His hand strayed to his throat once more. There was no telling whether there wasn’t permanent damage there: something ruptured, fatally bruised. The rest of his life he might spend taking soothing drinks every half-hour. Show him the paper on Amos Crane, he’d sign it without a blink.
. . . There was paper on his desk now, the file on Michael Downey. The one on Thomas Singleton had been red-ribboned, which didn’t mean he’d never have to refer to it again, but did mean it was pretty conclusively closed. Not the way he’d thought it would happen, six-seven months back, whenever it was. Downey he’d marked as the weak link, Singleton the danger. From right back on Crows’ Hill, Singleton had been the leader: that was the way Howard read the files.

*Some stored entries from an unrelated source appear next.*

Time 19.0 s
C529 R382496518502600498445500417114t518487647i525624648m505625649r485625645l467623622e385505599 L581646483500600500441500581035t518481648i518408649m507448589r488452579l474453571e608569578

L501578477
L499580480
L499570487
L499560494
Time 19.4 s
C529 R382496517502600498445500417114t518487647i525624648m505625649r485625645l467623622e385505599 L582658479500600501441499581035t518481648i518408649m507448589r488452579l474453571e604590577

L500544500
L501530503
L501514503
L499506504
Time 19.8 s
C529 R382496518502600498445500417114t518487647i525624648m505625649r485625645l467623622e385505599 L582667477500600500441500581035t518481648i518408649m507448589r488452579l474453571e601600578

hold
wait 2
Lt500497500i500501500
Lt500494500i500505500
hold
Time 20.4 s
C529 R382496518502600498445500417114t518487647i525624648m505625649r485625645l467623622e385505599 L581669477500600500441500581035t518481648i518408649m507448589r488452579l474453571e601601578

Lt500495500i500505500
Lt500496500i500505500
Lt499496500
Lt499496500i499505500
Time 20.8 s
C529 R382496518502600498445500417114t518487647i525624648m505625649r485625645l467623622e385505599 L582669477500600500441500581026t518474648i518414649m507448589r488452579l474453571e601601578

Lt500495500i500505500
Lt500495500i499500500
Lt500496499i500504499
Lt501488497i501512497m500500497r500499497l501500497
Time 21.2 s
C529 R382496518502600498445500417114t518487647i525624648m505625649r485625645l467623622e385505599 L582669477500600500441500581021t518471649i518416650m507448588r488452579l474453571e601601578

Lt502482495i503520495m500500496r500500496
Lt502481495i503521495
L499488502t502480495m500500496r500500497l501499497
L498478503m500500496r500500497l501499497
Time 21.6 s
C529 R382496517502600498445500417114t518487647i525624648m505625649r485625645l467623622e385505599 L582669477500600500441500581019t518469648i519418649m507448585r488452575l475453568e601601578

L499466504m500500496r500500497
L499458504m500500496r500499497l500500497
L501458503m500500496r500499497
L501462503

Crane had said to him, ‘They’ve tasted blood. The files don’t mean shit.’
Howard had demurred. ‘Some things are fixed. People don’t change, not as quickly as all that. Character’s a constant. Like Blackpool through the rock.’
‘Look in your files there,’ Crane said. ‘Tell me where it says he’d take three prisoners, shoot them dead. If the army had known that from the start, they’d never have taken him.’
Howard shuffled paper.
Crane said, ‘But that’s the army for you. We’d have taken him like a shot.’